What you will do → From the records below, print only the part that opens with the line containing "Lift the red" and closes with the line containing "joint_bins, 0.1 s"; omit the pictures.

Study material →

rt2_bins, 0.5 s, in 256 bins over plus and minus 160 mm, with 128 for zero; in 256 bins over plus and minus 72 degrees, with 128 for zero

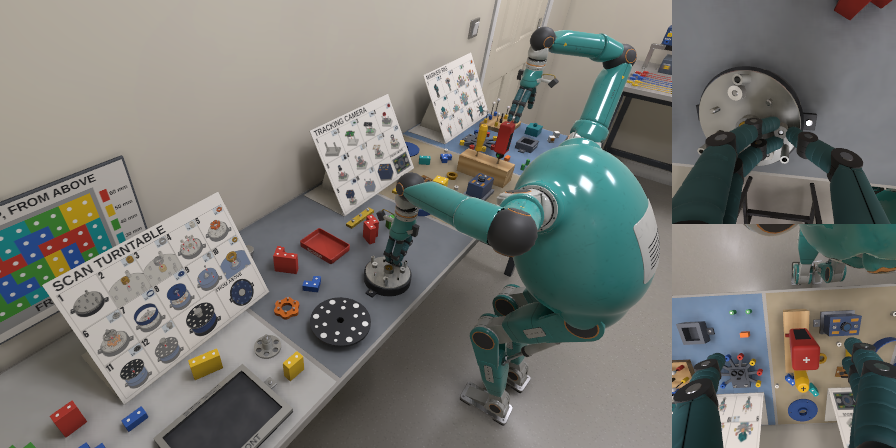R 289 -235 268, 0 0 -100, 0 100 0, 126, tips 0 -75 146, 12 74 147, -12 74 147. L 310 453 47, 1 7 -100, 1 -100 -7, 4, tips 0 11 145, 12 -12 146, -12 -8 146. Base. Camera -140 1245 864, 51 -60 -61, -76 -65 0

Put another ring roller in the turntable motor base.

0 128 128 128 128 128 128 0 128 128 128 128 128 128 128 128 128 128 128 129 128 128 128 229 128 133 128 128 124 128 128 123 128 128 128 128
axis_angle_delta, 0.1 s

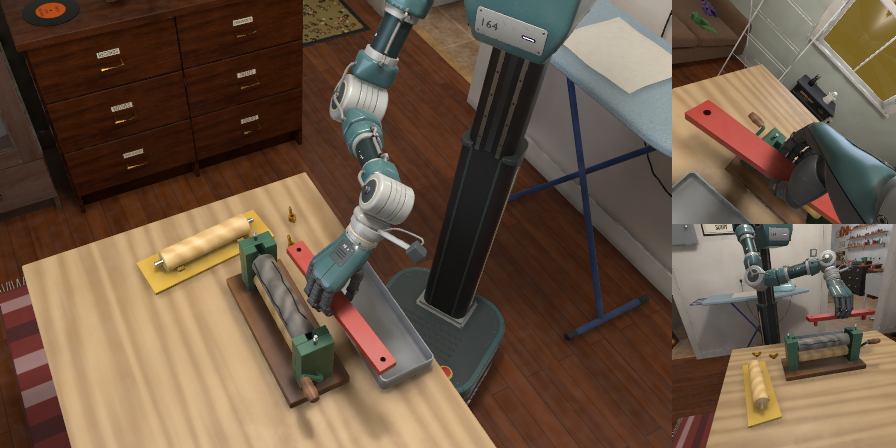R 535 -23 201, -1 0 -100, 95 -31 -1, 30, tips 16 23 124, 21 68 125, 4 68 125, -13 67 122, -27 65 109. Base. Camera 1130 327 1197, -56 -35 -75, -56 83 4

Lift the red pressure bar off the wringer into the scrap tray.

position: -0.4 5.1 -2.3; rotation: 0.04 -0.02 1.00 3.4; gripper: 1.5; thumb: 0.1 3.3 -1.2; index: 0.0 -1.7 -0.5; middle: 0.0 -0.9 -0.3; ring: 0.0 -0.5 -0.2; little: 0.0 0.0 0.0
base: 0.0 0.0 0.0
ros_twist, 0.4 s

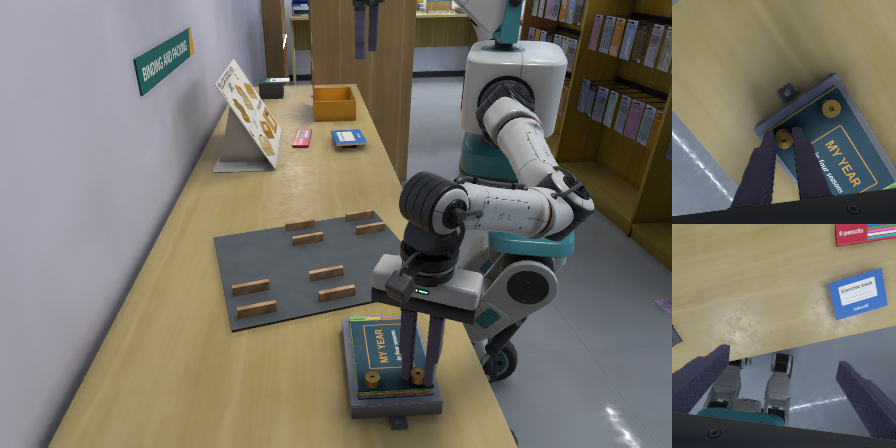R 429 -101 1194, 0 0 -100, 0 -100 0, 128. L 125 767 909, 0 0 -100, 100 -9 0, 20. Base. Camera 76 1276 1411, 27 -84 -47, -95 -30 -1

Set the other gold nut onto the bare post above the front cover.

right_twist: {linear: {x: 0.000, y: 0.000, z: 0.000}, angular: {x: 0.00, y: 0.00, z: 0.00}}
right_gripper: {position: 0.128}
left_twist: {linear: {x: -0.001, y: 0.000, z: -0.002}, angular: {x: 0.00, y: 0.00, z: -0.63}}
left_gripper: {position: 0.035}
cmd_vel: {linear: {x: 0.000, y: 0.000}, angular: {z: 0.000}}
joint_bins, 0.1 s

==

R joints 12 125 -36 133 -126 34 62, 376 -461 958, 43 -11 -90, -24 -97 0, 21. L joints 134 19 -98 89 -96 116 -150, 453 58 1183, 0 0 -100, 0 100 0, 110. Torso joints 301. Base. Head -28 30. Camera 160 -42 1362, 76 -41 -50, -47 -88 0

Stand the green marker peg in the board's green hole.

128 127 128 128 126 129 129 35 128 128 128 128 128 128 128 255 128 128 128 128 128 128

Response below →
Lift the red pressure bar off the wringer into the scrap tray.

position: -0.4 5.1 -2.3; rotation: 0.04 -0.02 1.00 3.4; gripper: 1.5; thumb: 0.1 3.3 -1.2; index: 0.0 -1.7 -0.5; middle: 0.0 -0.9 -0.3; ring: 0.0 -0.5 -0.2; little: 0.0 0.0 0.0
base: 0.0 0.0 0.0
ros_twist, 0.4 s

R 429 -101 1194, 0 0 -100, 0 -100 0, 128. L 125 767 909, 0 0 -100, 100 -9 0, 20. Base. Camera 76 1276 1411, 27 -84 -47, -95 -30 -1

Set the other gold nut onto the bare post above the front cover.

right_twist: {linear: {x: 0.000, y: 0.000, z: 0.000}, angular: {x: 0.00, y: 0.00, z: 0.00}}
right_gripper: {position: 0.128}
left_twist: {linear: {x: -0.001, y: 0.000, z: -0.002}, angular: {x: 0.00, y: 0.00, z: -0.63}}
left_gripper: {position: 0.035}
cmd_vel: {linear: {x: 0.000, y: 0.000}, angular: {z: 0.000}}
joint_bins, 0.1 s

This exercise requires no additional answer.